Importantly, our data indicated that relative risk of in-hospital mortality increased with increasing abnormal ECG scores. Abnormal ECG scores in our study reflected a wide spectrum of cardiac involvement including arrhythmias, conduction disorders and ventricular depolarization and repolarization disorders. The mechanisms of cardiovascular manifestations in COVID-19 patients remained unclear and several putative mechanisms had been proposed such as direct viral myocardial injury, stress cardiomyopathy, acute coronary syndrome, oxygen supply and demand mismatch and systemic hyperinflammatory response.14 The increase of abnormal ECG scores might be attributed to severer acute cardiac complications of COVID-19 induced by multiple mechanisms and/or more pre-existing cardiovascular diseases.

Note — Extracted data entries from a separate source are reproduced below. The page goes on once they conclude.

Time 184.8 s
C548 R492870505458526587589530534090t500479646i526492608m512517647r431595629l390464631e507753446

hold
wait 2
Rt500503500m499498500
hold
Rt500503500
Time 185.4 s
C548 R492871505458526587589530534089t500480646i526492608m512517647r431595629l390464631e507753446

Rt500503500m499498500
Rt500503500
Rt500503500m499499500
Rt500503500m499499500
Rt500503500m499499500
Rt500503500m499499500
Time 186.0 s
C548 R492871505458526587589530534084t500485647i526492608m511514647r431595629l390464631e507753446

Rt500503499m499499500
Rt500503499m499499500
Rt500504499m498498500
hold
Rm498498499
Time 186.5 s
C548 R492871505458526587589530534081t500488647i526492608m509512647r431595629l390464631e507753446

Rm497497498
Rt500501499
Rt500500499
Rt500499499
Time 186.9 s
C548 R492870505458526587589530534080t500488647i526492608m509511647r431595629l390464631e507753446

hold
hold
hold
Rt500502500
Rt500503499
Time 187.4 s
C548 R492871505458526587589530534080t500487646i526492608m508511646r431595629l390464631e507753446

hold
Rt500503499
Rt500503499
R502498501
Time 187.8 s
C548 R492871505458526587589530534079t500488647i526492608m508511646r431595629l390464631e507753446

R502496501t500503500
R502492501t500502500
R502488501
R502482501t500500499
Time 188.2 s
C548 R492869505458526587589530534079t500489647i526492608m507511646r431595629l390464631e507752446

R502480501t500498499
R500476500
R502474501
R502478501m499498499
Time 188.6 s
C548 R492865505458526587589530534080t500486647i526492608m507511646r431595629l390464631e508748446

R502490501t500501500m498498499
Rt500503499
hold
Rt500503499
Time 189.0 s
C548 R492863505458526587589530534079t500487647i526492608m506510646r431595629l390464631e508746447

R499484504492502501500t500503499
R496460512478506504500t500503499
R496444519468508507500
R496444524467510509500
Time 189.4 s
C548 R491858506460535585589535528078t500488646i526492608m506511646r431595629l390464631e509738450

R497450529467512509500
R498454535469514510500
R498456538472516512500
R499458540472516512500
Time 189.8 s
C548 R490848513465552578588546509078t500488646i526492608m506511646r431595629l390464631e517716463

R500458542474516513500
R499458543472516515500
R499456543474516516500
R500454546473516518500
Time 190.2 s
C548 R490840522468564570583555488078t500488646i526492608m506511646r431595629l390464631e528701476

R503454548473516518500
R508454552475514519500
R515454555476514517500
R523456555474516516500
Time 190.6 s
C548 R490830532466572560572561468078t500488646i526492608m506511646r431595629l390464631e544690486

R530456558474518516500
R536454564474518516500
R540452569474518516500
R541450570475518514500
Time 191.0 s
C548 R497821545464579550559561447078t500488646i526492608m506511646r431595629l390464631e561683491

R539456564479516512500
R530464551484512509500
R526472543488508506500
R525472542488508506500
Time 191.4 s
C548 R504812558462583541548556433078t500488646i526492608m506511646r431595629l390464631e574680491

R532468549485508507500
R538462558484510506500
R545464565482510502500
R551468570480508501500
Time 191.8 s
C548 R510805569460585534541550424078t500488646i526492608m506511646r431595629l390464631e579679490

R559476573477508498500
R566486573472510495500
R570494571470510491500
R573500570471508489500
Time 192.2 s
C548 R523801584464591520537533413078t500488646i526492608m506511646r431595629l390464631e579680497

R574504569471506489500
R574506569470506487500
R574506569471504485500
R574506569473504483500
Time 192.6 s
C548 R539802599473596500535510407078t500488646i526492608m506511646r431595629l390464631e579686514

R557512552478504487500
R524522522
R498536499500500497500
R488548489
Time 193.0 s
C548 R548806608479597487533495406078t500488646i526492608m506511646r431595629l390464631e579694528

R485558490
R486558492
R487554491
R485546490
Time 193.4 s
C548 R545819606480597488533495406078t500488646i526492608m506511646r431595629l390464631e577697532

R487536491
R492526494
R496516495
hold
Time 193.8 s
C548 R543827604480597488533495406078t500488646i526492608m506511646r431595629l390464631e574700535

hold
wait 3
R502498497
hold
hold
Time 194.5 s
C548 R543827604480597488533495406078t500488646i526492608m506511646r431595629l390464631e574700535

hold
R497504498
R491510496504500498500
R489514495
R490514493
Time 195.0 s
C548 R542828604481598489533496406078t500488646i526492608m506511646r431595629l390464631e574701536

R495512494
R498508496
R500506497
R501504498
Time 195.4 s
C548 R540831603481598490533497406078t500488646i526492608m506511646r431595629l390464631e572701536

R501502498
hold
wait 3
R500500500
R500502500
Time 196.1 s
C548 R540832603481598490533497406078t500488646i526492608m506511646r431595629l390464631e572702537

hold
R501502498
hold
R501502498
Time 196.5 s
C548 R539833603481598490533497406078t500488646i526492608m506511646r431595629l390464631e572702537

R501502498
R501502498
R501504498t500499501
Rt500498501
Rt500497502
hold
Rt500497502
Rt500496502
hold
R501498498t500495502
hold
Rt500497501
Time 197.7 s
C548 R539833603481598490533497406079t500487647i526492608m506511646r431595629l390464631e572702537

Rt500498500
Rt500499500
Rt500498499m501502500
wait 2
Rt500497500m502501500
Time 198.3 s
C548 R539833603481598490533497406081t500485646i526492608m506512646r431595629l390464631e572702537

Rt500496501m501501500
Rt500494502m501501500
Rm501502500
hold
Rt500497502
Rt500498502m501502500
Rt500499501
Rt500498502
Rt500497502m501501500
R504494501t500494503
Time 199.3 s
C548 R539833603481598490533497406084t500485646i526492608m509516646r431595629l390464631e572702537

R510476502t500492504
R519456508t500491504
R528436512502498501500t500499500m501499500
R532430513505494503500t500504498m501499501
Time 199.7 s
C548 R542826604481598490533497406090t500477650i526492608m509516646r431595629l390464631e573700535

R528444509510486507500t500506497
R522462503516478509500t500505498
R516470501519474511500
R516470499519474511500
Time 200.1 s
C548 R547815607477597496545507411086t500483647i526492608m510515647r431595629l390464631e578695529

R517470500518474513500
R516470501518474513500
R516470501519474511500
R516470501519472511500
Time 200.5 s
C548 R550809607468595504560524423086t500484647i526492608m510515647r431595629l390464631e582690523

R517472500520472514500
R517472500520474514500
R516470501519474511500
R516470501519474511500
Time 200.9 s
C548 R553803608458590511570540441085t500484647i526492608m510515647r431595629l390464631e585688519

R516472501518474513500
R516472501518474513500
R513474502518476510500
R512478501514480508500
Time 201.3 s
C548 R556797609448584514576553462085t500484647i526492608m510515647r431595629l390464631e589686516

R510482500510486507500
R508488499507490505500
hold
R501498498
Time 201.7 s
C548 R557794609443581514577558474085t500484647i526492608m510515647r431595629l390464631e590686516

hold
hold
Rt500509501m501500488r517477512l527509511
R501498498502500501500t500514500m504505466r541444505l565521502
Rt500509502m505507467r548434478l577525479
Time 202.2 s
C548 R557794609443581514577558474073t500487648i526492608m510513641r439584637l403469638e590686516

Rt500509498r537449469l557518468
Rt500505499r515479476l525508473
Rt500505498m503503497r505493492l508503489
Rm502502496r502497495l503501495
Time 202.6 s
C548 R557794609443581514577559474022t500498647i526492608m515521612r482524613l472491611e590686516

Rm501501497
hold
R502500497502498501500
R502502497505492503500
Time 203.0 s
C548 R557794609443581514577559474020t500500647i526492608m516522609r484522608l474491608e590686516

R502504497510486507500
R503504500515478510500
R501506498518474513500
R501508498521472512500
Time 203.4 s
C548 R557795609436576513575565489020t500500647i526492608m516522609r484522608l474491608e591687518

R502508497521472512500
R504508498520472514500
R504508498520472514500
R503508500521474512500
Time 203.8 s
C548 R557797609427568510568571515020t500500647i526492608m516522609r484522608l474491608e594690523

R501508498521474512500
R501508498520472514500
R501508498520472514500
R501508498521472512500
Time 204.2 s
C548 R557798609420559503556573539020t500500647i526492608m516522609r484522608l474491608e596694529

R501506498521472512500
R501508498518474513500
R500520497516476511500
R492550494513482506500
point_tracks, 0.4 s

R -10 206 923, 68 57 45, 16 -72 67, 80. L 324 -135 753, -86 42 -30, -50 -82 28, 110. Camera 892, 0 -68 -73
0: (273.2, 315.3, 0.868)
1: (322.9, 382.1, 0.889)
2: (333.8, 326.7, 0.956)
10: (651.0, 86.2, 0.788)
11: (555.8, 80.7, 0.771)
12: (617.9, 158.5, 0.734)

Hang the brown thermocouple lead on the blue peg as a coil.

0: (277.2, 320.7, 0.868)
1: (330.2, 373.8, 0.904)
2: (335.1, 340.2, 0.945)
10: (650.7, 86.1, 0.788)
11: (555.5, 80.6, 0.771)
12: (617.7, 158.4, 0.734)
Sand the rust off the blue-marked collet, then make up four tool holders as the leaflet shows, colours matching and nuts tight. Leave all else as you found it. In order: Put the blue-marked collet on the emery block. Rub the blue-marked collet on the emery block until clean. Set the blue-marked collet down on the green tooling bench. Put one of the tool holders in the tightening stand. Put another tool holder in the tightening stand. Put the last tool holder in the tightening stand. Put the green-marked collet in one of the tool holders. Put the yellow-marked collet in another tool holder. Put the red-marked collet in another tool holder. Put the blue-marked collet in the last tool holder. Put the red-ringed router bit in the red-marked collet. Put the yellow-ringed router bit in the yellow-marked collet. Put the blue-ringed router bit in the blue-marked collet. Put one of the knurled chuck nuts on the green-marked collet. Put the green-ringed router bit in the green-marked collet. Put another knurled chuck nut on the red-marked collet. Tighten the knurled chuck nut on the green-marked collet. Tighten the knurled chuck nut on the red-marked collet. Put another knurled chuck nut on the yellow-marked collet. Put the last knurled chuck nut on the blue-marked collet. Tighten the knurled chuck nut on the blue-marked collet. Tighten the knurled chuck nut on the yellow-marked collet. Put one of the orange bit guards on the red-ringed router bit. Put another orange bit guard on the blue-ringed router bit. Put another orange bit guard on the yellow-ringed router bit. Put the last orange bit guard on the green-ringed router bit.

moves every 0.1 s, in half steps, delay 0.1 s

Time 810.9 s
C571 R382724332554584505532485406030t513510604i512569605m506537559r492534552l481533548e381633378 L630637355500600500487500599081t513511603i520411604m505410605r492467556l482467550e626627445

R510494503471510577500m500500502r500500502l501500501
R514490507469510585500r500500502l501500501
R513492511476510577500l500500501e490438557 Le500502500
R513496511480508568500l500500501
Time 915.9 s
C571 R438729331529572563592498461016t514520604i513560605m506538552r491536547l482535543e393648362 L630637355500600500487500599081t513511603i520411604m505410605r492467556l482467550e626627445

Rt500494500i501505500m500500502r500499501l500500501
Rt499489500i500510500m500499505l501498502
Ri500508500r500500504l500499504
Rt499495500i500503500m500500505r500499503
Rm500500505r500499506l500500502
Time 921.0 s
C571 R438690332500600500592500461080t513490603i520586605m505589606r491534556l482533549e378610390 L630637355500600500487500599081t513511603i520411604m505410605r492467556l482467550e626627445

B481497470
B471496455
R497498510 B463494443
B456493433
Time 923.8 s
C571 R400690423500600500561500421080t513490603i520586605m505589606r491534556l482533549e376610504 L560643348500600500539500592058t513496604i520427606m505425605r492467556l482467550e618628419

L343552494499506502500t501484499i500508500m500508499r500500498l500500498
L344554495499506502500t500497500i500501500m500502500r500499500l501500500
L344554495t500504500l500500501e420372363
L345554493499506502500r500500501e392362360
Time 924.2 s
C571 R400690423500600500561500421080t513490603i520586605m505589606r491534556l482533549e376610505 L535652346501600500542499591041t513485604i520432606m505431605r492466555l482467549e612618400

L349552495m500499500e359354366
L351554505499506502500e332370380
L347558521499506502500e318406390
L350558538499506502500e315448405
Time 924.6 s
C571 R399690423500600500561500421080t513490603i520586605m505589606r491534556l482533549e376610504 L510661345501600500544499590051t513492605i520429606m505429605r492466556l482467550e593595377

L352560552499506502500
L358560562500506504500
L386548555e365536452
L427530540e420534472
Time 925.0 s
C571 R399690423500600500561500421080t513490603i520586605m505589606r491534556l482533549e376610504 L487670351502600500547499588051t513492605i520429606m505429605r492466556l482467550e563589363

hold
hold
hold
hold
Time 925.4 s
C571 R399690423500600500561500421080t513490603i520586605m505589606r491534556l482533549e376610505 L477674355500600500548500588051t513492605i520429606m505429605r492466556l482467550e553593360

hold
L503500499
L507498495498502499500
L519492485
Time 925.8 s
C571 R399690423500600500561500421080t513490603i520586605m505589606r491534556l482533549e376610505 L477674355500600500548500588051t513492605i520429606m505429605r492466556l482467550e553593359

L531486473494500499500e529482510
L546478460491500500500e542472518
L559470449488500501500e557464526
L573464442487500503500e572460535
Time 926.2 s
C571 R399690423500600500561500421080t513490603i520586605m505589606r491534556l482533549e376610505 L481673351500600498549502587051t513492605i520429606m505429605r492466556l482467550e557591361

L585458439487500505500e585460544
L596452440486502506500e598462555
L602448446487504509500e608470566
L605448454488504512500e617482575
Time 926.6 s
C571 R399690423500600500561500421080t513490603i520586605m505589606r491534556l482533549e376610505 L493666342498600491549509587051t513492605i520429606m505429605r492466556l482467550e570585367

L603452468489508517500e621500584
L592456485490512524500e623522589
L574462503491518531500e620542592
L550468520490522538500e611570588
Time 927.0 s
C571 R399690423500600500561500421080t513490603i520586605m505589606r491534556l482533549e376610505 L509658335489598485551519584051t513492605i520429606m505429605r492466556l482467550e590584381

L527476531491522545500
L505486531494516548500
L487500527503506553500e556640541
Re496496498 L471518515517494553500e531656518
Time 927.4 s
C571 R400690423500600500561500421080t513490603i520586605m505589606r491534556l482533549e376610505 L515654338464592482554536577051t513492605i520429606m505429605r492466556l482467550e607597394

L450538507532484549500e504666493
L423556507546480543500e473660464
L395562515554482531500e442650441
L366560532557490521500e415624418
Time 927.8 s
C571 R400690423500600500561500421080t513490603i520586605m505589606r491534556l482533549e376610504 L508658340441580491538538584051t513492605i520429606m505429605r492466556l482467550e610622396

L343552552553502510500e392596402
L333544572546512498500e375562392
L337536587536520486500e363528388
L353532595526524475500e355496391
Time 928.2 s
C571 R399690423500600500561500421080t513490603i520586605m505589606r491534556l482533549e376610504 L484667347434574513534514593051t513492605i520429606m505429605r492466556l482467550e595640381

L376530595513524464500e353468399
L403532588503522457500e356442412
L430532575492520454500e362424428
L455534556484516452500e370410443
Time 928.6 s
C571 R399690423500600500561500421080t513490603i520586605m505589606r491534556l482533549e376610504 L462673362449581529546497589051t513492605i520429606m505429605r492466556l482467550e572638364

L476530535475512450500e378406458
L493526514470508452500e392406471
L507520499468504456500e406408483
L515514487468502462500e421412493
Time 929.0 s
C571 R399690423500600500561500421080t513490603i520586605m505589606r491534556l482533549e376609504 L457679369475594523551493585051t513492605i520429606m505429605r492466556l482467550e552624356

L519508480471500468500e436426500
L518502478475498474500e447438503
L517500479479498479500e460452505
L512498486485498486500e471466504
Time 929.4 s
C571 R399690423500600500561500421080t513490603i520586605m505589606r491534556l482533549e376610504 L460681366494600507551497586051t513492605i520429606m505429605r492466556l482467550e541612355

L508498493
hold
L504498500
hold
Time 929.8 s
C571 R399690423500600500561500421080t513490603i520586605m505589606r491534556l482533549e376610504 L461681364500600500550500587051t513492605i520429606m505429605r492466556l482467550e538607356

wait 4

Complications and poor outcomes more frequently occurred in elderly COVID-19 patients.11, 15 Consistent with these findings, increasing age was independently associated with in-hospital death in the present study. An unexpected finding was that treatment with glucocorticoid was also related to mortality in multivariable Cox regression analysis. A possible explanation might be that severer patients tended to receive glucocorticoid therapy15 and non-survivors also was with a higher proportion of glucocorticoid therapy.11
5 CONCLUSIONS
Our data show that ECG abnormality was common among admitted patients for COVID-19 and was associated with adverse in-hospital outcome. In-hospital mortality risk increased with increasing abnormal ECG scores, suggesting that close observation should be kept on patients with multiple ECG abnormalities during their hospitalization. ECG might be an easy tool for risk stratification in such patients.
6 LIMITATION
Some limitations of our study should be acknowledged. Firstly, only initial ECGs on admission or during hospitalization were reviewed. Neither previous ECGs nor subsequent ECGs were analyzed for comparison. It is difficult to distinguish pre-existing cardiac disease between acute infective status related ECG abnormalities. Secondly, echocardiographic data was available in only a minority of patients and was not included in our analysis. Thirdly, the follow-up of patients was short and our results might not be representative of the long-term prognosis. Fourthly, the event rate was low and the multivariable Cox regression analysis with many variates may be less reliable. Finally, several individual ECG abnormalities were detected in small numbers of patients and the estimate of their prognostic role should be further verified in larger populations.
ACKNOWLEDGMENT
This research did not receive any specific grant from funding agencies in the public, commercial, or not-for-profit sectors.
CONFLICT OF INTEREST
All authors declare no conflicts of interest that might be relevant to the contents of this manuscript.
Open Research
DATA AVAILABILITY STATEMENT
The data that support the findings of this study are available on request from the corresponding author. The data are not publicly available due to privacy or ethical restrictions.